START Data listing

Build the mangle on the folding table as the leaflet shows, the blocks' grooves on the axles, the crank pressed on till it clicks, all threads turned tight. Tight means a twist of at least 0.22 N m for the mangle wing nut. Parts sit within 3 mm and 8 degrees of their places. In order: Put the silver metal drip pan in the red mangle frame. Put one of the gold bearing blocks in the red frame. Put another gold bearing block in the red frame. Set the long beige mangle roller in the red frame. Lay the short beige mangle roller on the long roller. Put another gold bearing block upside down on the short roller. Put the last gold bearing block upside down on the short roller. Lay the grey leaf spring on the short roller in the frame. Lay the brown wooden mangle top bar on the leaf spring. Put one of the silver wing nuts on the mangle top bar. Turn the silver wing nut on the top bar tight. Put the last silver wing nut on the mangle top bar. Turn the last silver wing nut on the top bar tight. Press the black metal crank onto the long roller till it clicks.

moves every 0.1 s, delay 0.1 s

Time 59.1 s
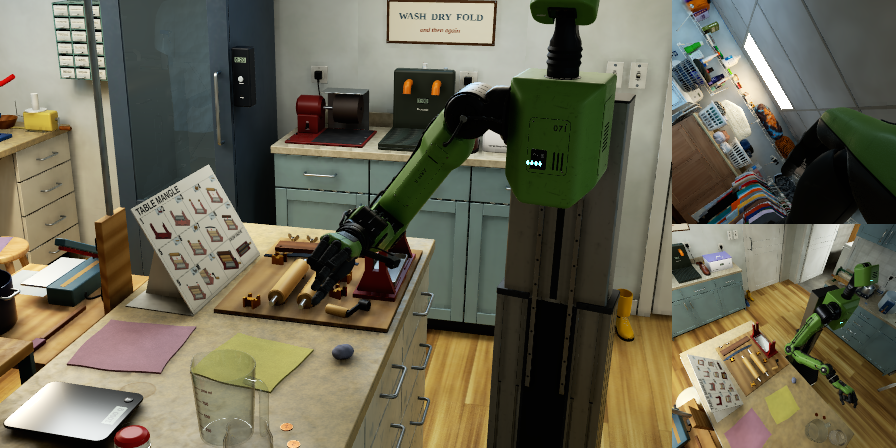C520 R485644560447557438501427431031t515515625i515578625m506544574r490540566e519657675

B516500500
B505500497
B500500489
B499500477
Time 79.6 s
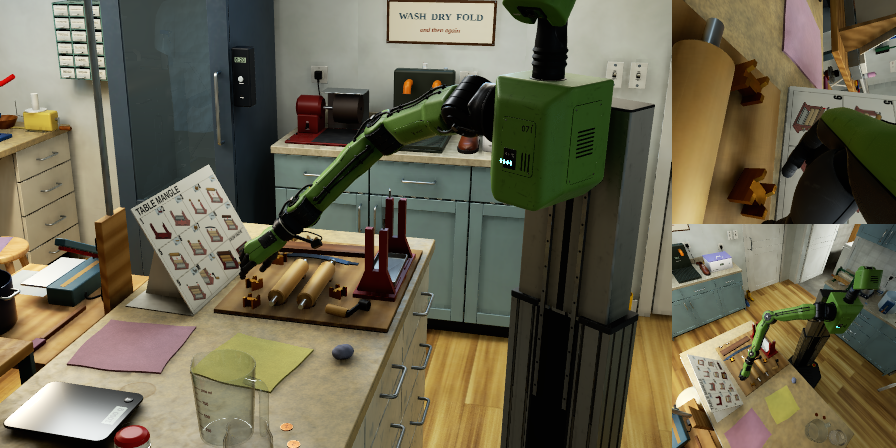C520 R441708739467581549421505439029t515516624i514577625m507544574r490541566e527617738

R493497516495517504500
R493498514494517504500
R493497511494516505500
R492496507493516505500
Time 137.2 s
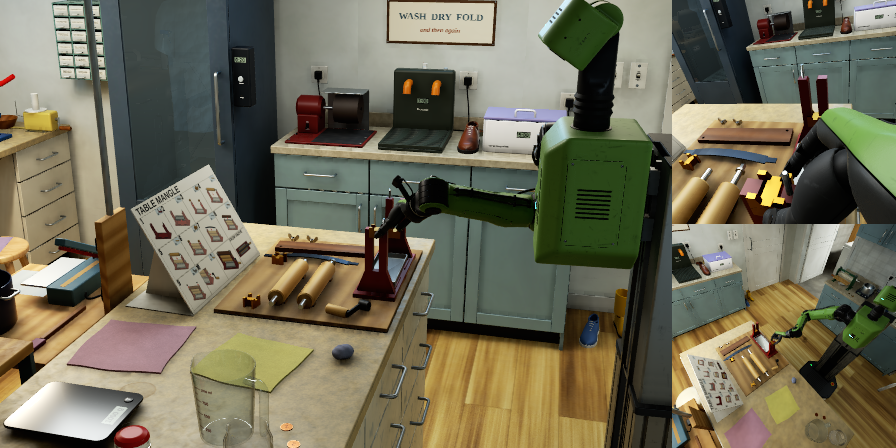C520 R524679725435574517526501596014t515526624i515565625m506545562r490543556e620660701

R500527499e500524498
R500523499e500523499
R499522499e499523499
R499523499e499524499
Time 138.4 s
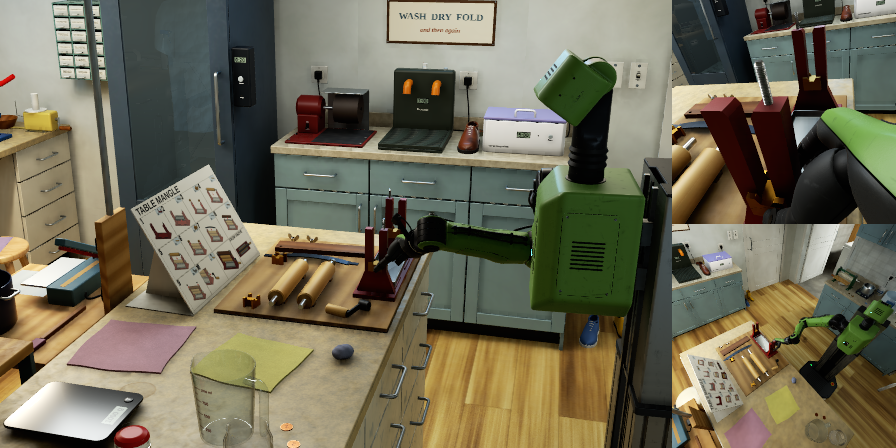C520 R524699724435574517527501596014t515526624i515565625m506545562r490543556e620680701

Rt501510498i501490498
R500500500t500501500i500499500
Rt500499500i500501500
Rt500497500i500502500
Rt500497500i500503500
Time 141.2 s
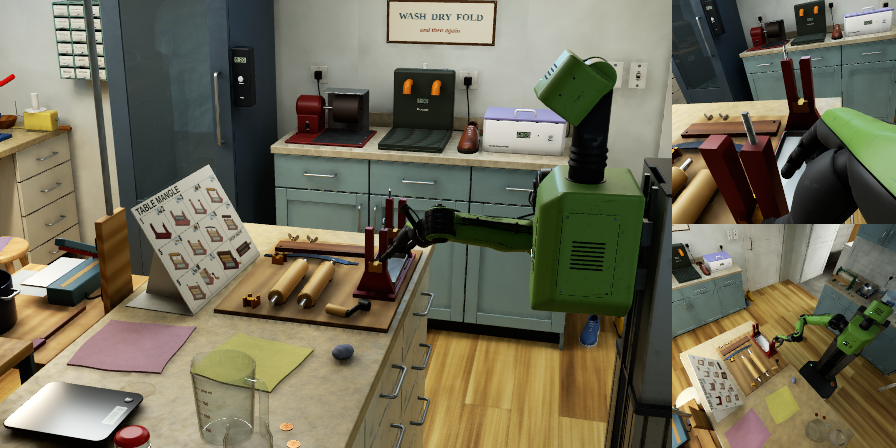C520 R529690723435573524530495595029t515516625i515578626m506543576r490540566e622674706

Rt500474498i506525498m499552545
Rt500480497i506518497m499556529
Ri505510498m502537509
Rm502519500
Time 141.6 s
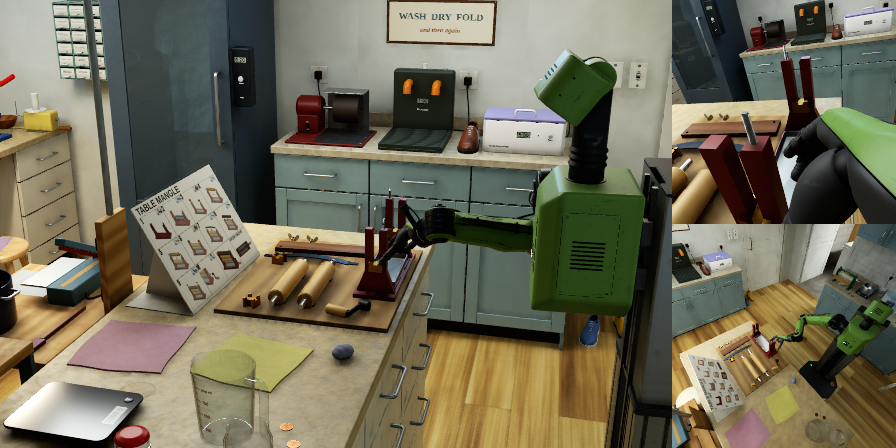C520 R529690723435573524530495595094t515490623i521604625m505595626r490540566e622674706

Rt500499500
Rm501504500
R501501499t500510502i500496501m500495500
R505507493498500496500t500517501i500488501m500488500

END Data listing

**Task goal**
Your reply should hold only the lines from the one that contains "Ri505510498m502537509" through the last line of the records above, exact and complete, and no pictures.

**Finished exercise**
Ri505510498m502537509
Rm502519500
Time 141.6 s
C520 R529690723435573524530495595094t515490623i521604625m505595626r490540566e622674706

Rt500499500
Rm501504500
R501501499t500510502i500496501m500495500
R505507493498500496500t500517501i500488501m500488500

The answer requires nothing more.